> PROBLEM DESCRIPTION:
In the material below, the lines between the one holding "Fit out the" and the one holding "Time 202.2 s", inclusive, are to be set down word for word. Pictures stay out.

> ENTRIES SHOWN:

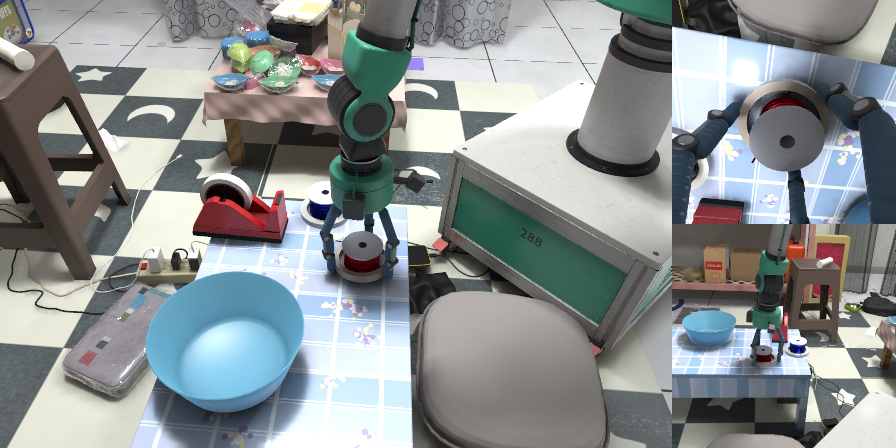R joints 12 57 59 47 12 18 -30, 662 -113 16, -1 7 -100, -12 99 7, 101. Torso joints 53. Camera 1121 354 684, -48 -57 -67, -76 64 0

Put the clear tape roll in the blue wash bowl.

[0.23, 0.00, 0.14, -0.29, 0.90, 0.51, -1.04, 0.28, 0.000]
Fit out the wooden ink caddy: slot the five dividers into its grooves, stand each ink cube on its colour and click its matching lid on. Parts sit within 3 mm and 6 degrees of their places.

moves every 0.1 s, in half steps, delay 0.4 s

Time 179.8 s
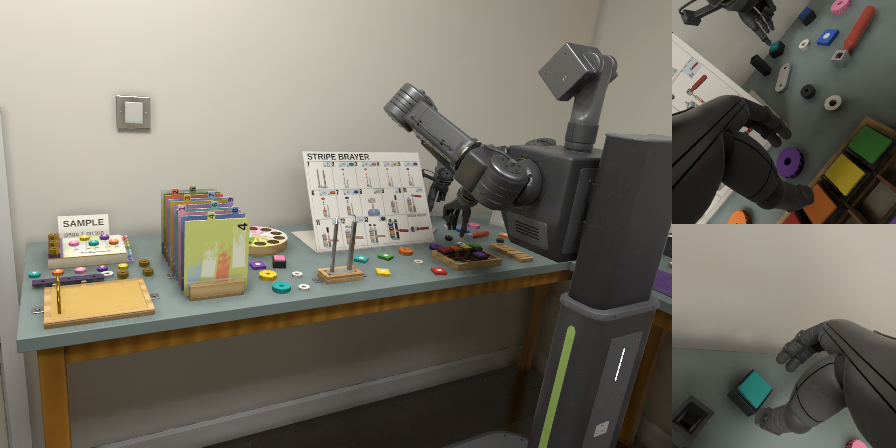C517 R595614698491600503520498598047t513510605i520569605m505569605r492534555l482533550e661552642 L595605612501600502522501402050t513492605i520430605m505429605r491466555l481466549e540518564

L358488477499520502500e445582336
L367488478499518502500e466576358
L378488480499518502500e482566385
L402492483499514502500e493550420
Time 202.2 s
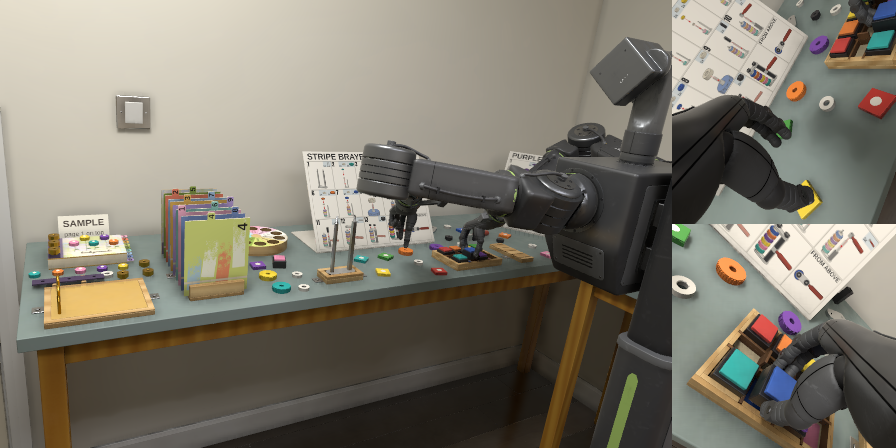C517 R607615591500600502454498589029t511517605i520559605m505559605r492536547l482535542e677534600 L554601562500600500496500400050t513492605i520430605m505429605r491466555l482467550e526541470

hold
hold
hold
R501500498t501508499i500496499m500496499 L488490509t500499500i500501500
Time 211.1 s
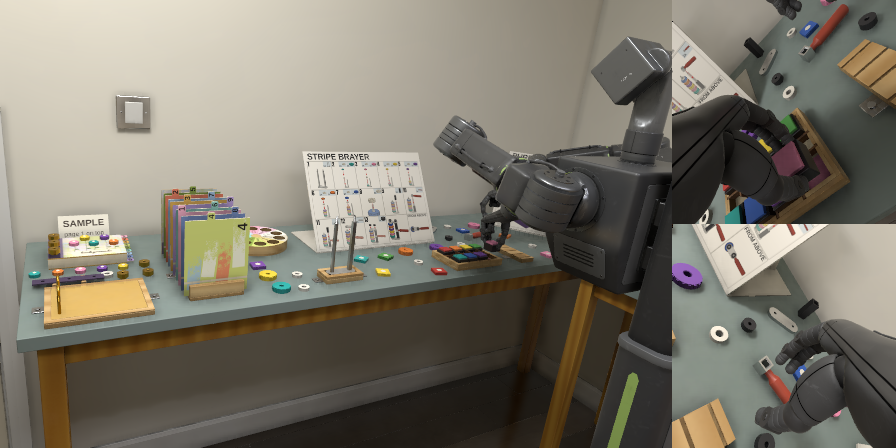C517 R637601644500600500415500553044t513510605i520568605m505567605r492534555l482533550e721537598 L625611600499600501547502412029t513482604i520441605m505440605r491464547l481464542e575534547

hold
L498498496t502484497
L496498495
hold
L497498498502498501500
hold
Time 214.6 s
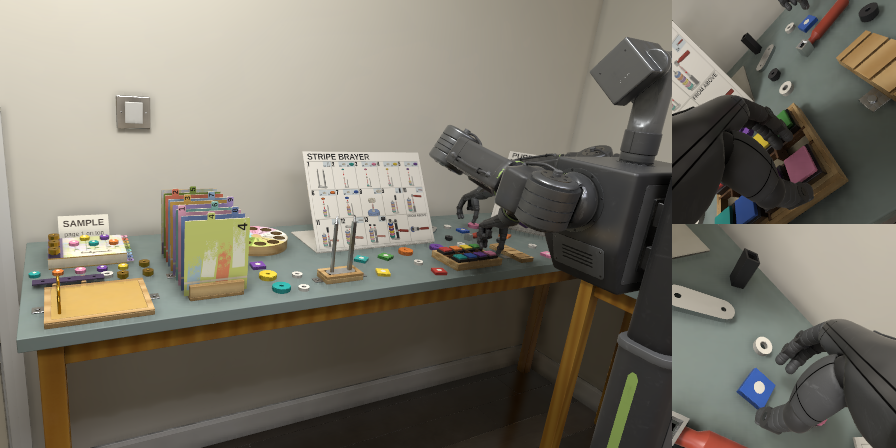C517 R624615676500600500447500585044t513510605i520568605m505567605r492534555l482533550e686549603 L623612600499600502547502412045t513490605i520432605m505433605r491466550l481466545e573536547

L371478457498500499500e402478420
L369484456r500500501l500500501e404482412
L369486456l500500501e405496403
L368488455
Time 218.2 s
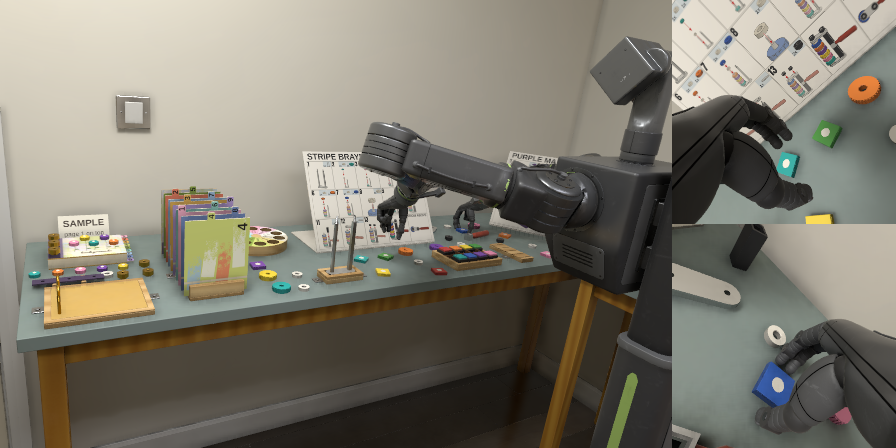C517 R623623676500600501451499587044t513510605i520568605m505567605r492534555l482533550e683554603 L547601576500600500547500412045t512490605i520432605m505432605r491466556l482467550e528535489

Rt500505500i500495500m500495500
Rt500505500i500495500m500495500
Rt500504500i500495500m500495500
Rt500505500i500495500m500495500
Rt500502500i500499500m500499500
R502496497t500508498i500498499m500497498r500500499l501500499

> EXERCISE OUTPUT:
Fit out the wooden ink caddy: slot the five dividers into its grooves, stand each ink cube on its colour and click its matching lid on. Parts sit within 3 mm and 6 degrees of their places.

moves every 0.1 s, in half steps, delay 0.4 s

Time 179.8 s
C517 R595614698491600503520498598047t513510605i520569605m505569605r492534555l482533550e661552642 L595605612501600502522501402050t513492605i520430605m505429605r491466555l481466549e540518564

L358488477499520502500e445582336
L367488478499518502500e466576358
L378488480499518502500e482566385
L402492483499514502500e493550420
Time 202.2 s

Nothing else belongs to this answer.